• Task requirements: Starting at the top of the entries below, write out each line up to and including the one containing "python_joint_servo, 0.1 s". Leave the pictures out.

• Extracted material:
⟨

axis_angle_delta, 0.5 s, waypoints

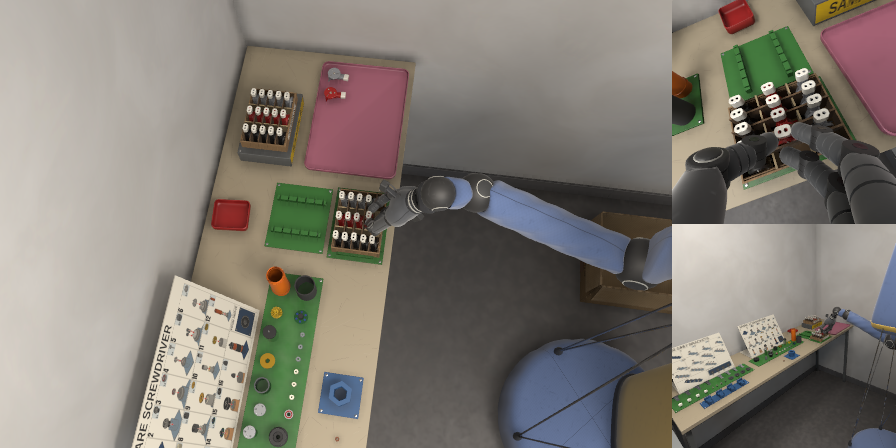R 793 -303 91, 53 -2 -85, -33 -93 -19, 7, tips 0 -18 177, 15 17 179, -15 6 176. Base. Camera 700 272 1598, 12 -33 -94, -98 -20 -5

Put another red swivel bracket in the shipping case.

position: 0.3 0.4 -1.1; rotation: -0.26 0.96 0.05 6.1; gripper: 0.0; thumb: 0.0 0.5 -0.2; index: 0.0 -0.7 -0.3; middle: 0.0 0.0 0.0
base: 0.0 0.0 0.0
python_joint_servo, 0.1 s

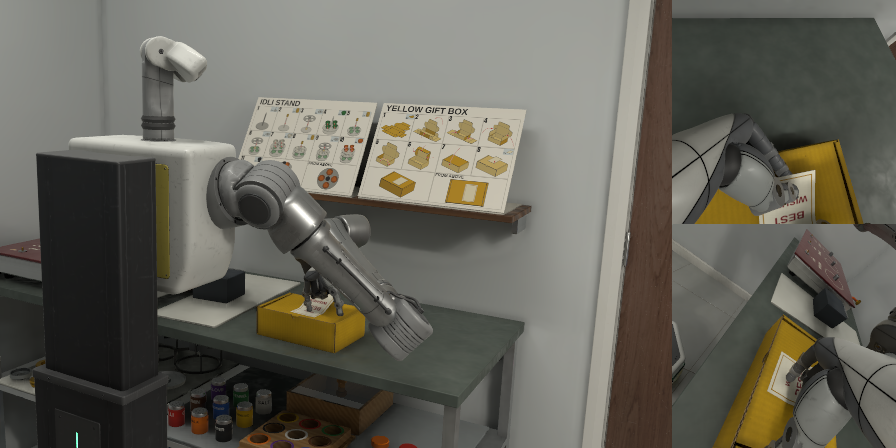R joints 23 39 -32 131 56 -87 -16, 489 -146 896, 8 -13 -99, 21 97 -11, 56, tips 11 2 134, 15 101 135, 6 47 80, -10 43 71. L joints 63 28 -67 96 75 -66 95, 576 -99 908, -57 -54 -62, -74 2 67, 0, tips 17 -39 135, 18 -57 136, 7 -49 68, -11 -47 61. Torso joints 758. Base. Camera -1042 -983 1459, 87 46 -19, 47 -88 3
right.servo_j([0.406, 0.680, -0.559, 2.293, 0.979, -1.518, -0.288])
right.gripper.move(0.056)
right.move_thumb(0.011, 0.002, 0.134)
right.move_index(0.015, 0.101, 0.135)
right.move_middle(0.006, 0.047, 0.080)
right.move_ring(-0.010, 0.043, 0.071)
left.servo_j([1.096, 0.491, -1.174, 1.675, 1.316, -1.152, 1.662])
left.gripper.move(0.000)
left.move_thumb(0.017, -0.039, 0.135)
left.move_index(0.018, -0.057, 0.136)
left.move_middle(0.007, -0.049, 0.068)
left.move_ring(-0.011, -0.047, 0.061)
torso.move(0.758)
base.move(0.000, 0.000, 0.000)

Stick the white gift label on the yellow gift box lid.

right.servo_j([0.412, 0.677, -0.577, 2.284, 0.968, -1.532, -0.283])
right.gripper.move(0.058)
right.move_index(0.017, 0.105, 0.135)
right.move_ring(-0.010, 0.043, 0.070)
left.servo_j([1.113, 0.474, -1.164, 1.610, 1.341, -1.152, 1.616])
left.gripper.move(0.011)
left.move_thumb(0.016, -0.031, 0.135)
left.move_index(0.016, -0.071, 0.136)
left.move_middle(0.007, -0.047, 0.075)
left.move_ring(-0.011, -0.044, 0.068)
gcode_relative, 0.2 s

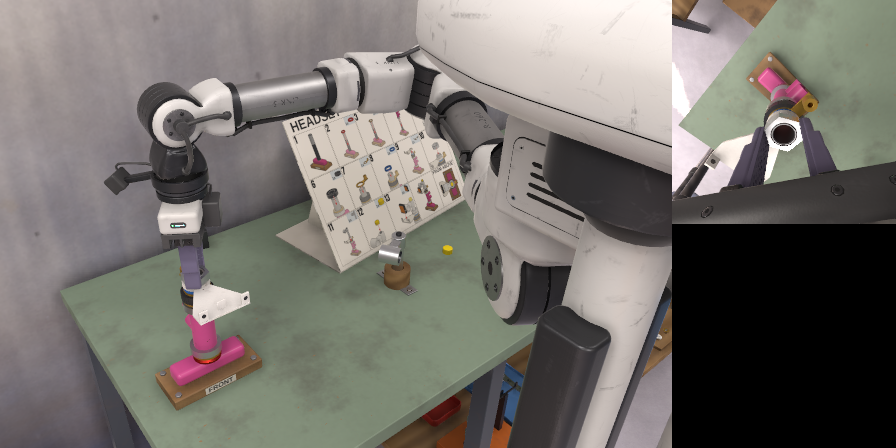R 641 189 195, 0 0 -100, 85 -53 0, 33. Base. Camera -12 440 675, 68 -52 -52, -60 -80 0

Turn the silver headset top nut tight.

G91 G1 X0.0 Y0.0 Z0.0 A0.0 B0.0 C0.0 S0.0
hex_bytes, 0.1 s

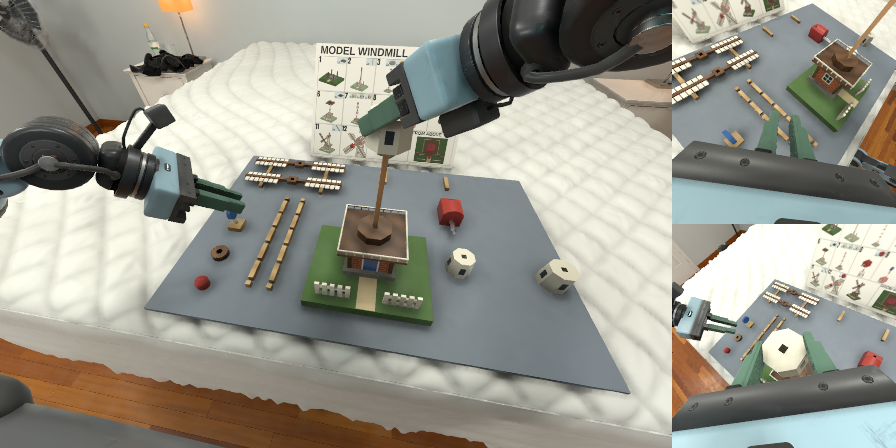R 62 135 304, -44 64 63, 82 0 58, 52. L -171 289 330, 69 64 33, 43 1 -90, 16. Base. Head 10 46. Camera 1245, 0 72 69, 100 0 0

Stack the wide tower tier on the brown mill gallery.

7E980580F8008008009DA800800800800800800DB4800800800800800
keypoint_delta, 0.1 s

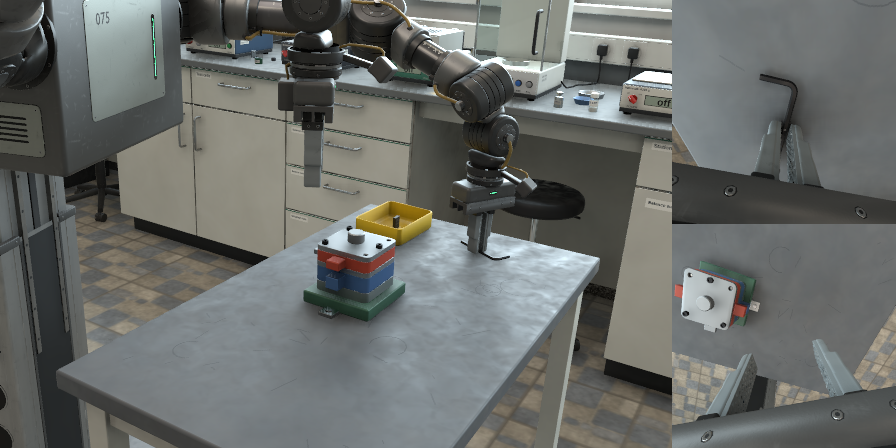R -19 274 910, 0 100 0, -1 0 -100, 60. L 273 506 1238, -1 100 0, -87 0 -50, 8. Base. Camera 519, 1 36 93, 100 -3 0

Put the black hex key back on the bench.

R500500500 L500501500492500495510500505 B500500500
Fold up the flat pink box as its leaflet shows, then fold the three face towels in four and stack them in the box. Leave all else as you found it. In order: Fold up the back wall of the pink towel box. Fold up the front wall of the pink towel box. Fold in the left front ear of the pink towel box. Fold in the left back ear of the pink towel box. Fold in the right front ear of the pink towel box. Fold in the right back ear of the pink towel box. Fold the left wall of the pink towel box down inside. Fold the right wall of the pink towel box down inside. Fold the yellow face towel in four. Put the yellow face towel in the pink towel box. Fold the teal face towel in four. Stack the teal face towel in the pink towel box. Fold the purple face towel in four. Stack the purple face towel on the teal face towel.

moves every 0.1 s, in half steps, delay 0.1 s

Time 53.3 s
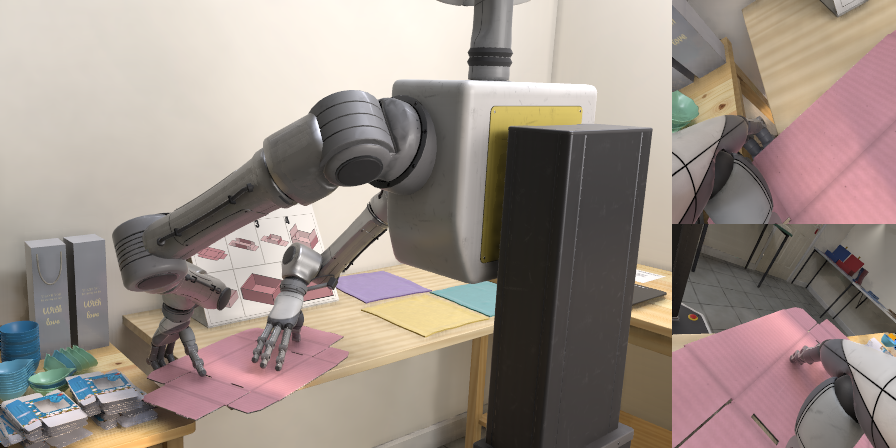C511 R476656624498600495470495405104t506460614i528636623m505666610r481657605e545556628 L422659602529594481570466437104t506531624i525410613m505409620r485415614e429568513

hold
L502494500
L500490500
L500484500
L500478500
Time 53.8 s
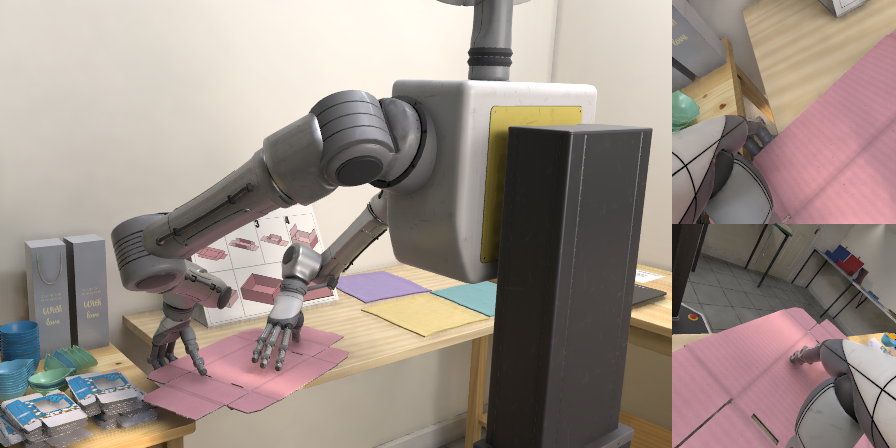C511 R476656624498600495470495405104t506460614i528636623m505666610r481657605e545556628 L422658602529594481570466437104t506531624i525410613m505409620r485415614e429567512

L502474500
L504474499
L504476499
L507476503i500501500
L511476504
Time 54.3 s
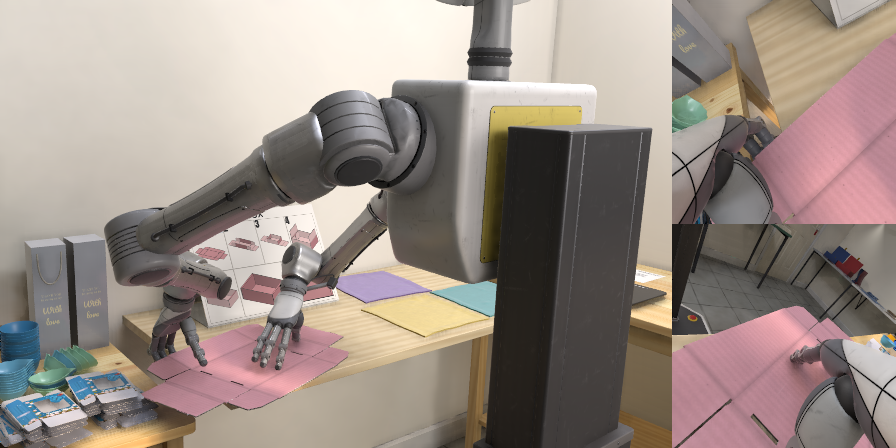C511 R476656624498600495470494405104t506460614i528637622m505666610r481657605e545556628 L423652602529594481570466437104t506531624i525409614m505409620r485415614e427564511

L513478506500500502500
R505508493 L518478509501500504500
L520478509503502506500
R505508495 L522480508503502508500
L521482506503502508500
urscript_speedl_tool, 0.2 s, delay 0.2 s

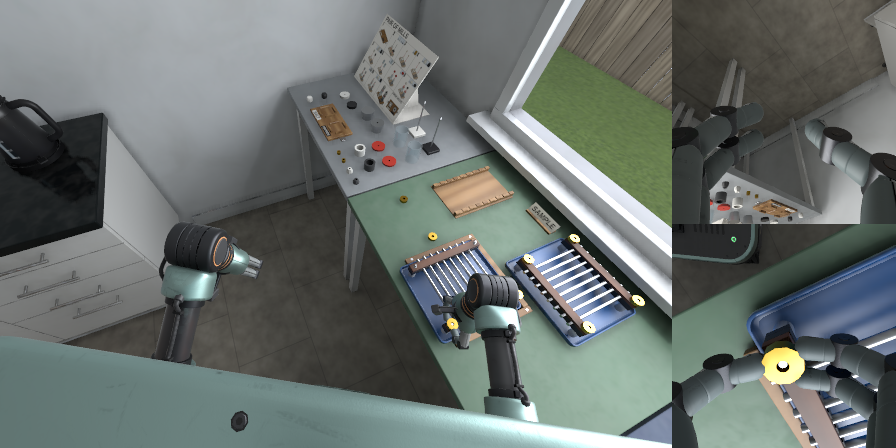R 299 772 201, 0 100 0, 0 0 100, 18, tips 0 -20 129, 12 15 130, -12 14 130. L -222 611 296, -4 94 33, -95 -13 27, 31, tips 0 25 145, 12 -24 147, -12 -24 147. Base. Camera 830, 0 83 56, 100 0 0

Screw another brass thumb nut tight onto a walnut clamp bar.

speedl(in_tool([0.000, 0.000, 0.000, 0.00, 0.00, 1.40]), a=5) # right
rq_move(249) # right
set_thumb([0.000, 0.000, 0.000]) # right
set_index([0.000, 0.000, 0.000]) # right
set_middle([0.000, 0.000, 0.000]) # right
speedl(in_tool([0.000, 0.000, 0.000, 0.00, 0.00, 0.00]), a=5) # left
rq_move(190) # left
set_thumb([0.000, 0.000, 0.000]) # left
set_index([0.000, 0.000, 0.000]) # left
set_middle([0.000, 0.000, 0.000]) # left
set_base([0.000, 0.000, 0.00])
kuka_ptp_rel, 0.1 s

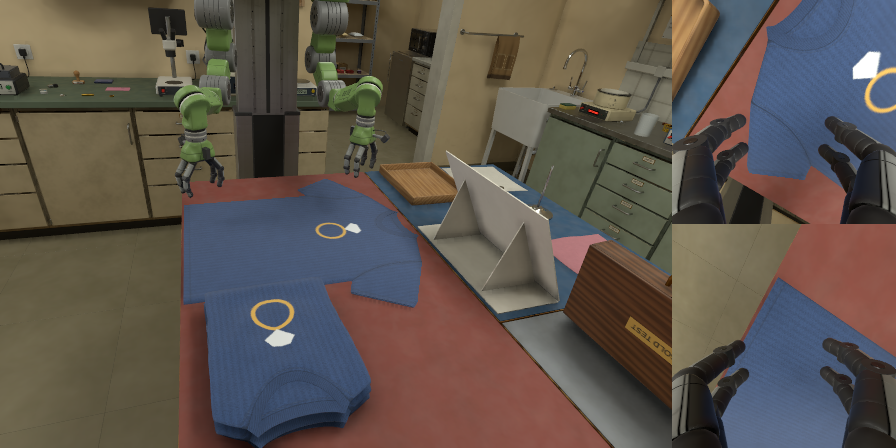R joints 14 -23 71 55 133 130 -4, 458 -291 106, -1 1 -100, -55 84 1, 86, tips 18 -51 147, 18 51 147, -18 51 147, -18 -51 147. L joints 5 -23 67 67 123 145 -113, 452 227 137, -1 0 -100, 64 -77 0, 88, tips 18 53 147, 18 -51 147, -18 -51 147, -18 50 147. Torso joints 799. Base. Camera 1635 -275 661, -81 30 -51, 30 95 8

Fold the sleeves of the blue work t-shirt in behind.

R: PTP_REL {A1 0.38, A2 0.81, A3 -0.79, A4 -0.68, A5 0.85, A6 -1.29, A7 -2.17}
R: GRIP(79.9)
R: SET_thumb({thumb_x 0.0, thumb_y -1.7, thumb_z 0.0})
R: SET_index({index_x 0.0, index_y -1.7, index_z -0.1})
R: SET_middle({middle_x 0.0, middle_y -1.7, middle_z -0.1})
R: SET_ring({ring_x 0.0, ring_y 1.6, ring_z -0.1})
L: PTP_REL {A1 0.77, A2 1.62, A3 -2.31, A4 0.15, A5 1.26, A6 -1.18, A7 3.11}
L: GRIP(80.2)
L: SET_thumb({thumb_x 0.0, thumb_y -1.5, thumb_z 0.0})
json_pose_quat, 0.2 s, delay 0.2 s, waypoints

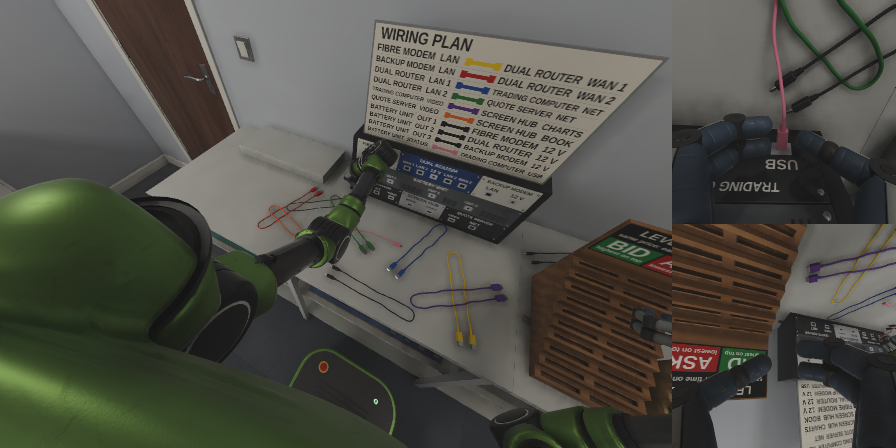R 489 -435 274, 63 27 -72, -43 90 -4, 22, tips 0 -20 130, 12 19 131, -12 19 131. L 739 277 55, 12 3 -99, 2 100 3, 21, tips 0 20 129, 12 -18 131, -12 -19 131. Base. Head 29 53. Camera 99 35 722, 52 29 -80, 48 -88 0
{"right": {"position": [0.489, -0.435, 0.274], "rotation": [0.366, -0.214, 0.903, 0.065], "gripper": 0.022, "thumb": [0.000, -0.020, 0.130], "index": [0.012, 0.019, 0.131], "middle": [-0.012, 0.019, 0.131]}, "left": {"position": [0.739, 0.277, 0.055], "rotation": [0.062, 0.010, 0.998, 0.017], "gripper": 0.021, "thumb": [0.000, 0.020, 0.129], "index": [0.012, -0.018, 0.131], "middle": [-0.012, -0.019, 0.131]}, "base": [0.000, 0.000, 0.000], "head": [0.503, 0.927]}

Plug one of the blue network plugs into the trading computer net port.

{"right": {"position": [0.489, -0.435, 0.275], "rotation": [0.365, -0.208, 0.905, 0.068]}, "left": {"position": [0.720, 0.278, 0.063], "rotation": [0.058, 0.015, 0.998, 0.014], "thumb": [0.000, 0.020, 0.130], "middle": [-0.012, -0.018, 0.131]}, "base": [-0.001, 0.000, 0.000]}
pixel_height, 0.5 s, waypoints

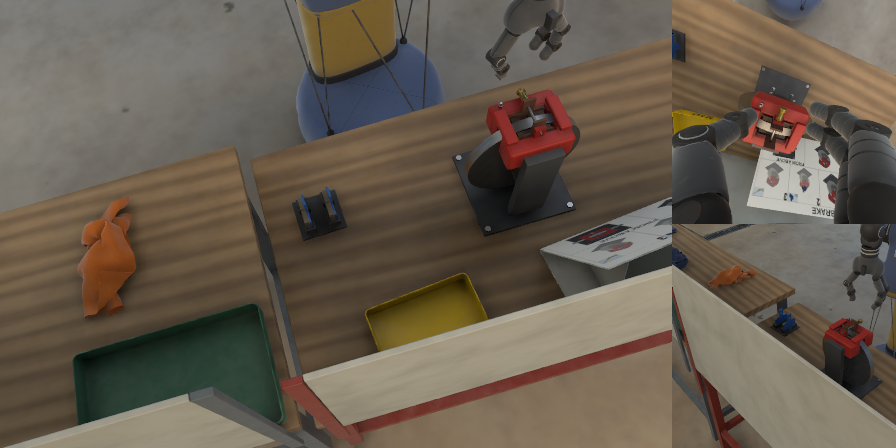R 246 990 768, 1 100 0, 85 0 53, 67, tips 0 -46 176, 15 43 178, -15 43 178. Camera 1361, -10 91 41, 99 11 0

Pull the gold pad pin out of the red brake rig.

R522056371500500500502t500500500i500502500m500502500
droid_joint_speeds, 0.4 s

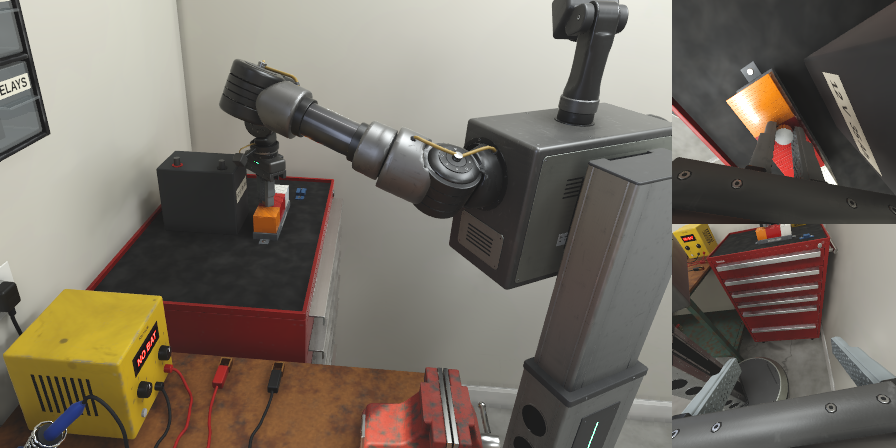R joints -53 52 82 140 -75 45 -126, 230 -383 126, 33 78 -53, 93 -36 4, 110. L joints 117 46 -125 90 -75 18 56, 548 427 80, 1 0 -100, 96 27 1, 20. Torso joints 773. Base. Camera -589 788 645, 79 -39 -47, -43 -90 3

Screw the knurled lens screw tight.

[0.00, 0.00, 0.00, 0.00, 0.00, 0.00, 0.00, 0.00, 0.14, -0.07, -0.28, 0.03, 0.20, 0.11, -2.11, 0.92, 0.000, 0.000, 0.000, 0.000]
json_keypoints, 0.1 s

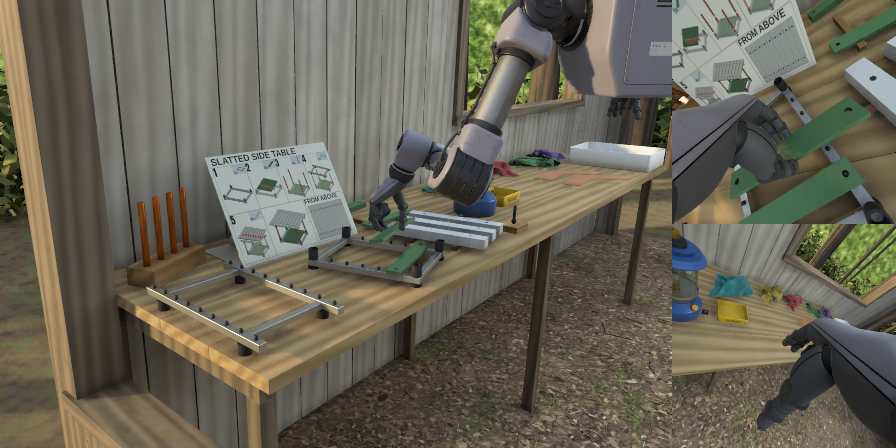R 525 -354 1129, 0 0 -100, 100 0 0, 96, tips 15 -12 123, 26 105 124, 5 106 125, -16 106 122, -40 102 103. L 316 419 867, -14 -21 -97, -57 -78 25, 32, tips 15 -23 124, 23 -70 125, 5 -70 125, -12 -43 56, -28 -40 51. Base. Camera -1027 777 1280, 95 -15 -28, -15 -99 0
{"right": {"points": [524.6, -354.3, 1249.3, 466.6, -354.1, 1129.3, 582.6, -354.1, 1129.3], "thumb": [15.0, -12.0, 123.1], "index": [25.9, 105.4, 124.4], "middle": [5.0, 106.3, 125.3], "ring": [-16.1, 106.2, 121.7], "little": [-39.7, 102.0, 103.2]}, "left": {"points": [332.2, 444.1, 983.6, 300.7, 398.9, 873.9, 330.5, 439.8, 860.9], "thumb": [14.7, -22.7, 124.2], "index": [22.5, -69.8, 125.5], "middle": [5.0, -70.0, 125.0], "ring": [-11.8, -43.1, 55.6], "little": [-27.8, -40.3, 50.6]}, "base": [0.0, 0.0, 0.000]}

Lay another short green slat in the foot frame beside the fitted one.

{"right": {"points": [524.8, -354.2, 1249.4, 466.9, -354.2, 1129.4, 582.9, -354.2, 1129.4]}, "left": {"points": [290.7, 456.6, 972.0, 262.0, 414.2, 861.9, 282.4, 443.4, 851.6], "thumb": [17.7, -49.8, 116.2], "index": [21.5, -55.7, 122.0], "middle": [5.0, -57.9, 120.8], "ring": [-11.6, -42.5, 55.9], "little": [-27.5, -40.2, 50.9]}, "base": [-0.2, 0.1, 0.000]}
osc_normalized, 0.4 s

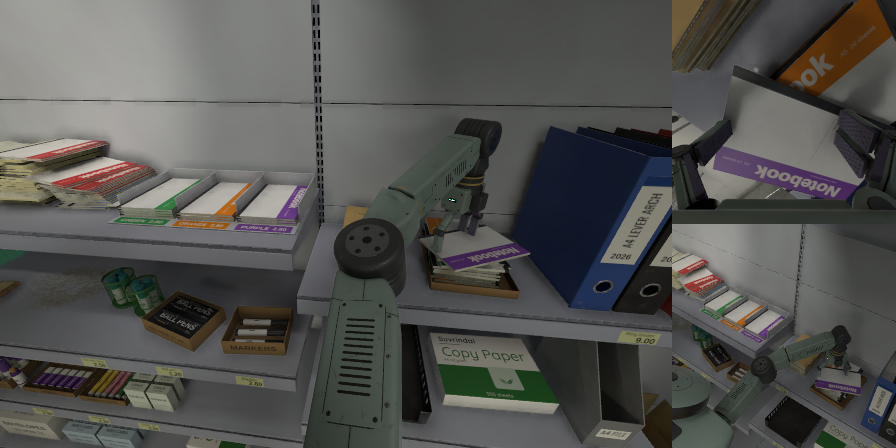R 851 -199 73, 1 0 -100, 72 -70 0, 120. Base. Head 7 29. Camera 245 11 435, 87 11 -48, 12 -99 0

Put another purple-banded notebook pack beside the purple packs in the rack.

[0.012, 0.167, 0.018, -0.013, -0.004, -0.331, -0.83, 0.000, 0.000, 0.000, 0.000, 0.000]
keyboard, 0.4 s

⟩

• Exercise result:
axis_angle_delta, 0.5 s, waypoints

R 793 -303 91, 53 -2 -85, -33 -93 -19, 7, tips 0 -18 177, 15 17 179, -15 6 176. Base. Camera 700 272 1598, 12 -33 -94, -98 -20 -5

Put another red swivel bracket in the shipping case.

position: 0.3 0.4 -1.1; rotation: -0.26 0.96 0.05 6.1; gripper: 0.0; thumb: 0.0 0.5 -0.2; index: 0.0 -0.7 -0.3; middle: 0.0 0.0 0.0
base: 0.0 0.0 0.0
python_joint_servo, 0.1 s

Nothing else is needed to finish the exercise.